Hence, we can create a scatterplot (y-variable: energy consumed; x-variable: size of house) and, if
appropriate, fit a regression line to the data.
- The number of heads in 10 flips of a fair
coin follows a binomial distribution with n = 10 and p = 0.5.
Hence, we can use Table C to find the probability of at least 8 heads (add
up the probabilities of 8, 9, and 10 heads).
- This is a matched pairs design and the
population standard deviation is unknown, so we should use a paired t-test. The sample size is large (n = 40), so even if the data
distribution of score differences is severely skewed, we can still use the
paired t-test (we should graph
the sample data to make sure there are no outliers, though). There are 39
degrees of freedom, and the alternative is one-sided.
- We can estimate the mean life span with a
confidence interval. Since the population standard deviation is known, we
should use the one-sample z confidence interval. The sample size is large
(n = 100), so the confidence
interval will be approximately correct, even if the original population
isn’t normal (since the central limit theorem tells us the distribution of
the sample mean is approximately normal).
- To determine the association between the
variables, we can create a scatterplot and
calculate the correlation (to measure the strength and direction of the
linear relationship).
- The number of heads in 500 flips of a fair
coin is binomial with n = 500
and p = 0.5. We can’t use Table
C to find probabilities (since n
> 20, and Table C doesn’t go beyond n
= 20), but we can use the normal approximation. Since np = 250 and n(1-p) = 250 (which are both at least
10), the normal approximation should be good. Then the number of heads in
500 flips follows an approximate normal distribution, and we can use this
distribution to calculate the probability of no more than 240 heads.

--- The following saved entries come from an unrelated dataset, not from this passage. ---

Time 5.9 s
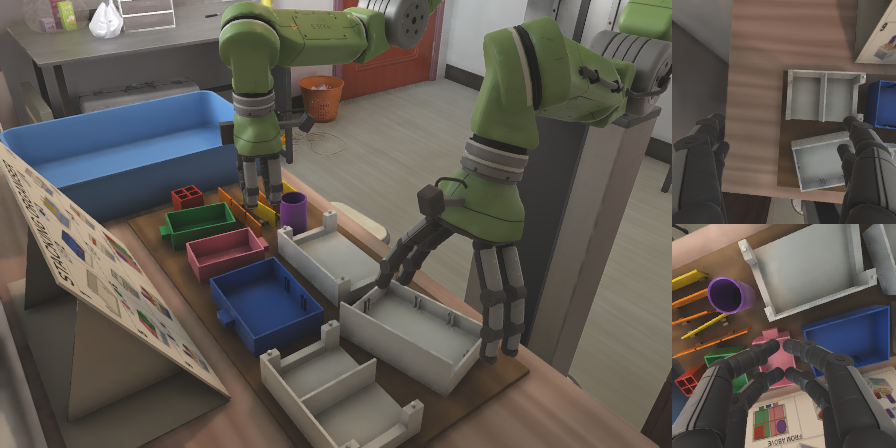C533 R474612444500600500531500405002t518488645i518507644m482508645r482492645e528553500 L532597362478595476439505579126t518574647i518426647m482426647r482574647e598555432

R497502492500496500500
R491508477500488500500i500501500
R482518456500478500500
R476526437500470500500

- This is a two-sample (not a paired) data
problem. The population standard deviations are unknown, so we should use
a two-sample t test. The
combined sample size (50) is large, so even if the data distributions of
maze errors are severely skewed, we can still use the t-test (we should graph the sample data to make sure there are
no outliers, though). There are 24 degrees of freedom (smaller sample size
minus one), and the alternative is two-sided.